それでも、終戦世代の彼らは──その話をする、ガルシアの悲しい瞳を胸に刻んだ。

 

「お前たちが、いつまでも"終戦世代"であって欲しい。戦いには身を投じて欲しくない。……だが──」

 

見習い達を見渡したガルシアが、小さく息を吸う。

 

「騎士たる者、万が一実戦になってもお前たちが生き残れるように! ──俺が、今締め上げる!!」

「だぁーっ! 結局こうなるんだよ、このおっさんはさぁ!!」

「マービン!! ボクを盾扱いするな!!」

「くわばらくわばら」

「逃げ回るな! いい加減覚悟を決めろ!!」

「……すんません、遅れましたー……何これ」

「──遅れすぎだシーザー! まずお前の粛清からだ!!」

「えええ」

 

ロレンスも、マービンも。

ガルシア達が離れた後も、その頃の記憶を糧に──やがて、それぞれ騎士の道を歩んでいった。

 

 

──────────

✦王都北地区 ディモフィル街道、物陰──

 

 

「……嫌なこと、思い出しちまった」

「俺もだよ」

 

 "ガルシアさんを止めないと──!"

ミレディの悲痛な叫びを反芻して、二人は覚悟を固めた。

 

『──二人、交流艇に向かいました。
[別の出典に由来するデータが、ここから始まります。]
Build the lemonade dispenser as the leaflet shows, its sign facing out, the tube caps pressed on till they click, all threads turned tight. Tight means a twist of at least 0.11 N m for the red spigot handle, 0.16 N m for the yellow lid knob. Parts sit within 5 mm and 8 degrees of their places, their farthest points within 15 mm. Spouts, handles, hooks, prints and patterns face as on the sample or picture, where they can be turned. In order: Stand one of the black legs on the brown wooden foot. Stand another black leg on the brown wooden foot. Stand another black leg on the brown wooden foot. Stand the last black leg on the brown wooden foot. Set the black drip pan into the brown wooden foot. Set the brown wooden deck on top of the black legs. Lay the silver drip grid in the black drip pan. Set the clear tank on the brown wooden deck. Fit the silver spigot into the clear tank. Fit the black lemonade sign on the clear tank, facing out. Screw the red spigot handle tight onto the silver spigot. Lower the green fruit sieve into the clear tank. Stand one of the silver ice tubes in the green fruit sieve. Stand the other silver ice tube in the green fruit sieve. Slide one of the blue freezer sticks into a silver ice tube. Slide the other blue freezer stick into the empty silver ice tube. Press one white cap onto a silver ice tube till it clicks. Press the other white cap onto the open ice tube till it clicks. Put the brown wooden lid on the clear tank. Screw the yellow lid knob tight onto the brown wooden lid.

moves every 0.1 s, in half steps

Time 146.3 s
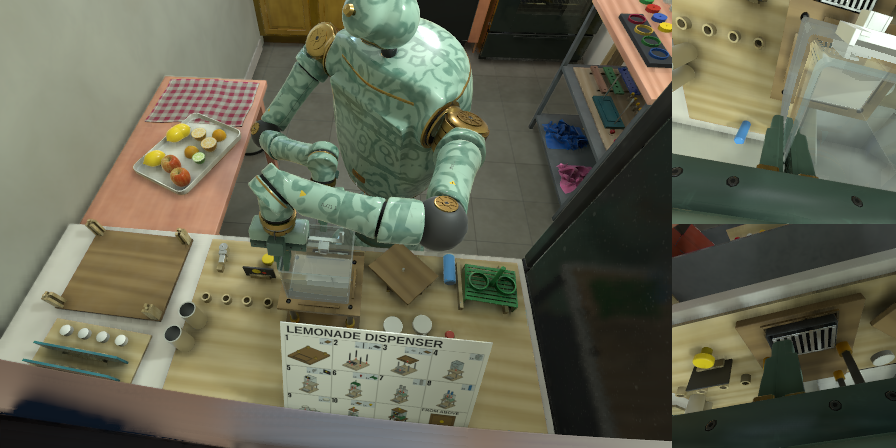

片足のガルシアさんだけなんで、俺らでやります』

『少し待て、増援が向かっている』

『……待ってくれないでしょ、このおっさんは』

 

物陰からようやく姿を見せた、見覚えのある顔付き。

ガルシアは、静かに鞘から騎士剣を抜いた。

 

……いや……男子、三日会わざれば、か。

騎士団を離れて、はや七年。

当時の雛鳥も、随分と騎士らしい顔付きになった。

 

「……昔っから、あんたのこと嫌いだったんだよなぁ」

「なんせ散々"可愛がられた"しな」

 

ロレンスが、マービンが。

ガルシアから視線は外さないまま、剣を抜いた。

 

「……何やってんだよ、おっさん。こうなったらもう──」

「──斬るしか、ないんですよ。俺らも騎士なので」

 

……既に、覚悟が決まっている。

構えに入るかつての雛鳥達に、もう甘えはなかった。

 

「……構えで分かるぞ。ロレンス、マービン──強くなったんだなぁ」

 

記憶を過ぎらせた二人が、同時に顔を歪める。

それでも、構えは緩めない。

 

 "戦いには身を投じて欲しくない"

 

……あんたが──自分で、そう言ったんだろうがっ!!

 

『──ロレンス、マービン 交戦する!!』 

 

通信を終えた二人が、同時に駆け出した。

 

 





【用語解説】
✧終戦世代
 二十年前の大戦以降に生まれ、戦争を知らぬ世代。
 終戦年に生まれた満二十歳組が象徴的な立ち位置。

✧予備機
 二隻ある交流艇の内、運航されていない側の機体。
 整備や増便の為、双星の両側に一機ずつ格納。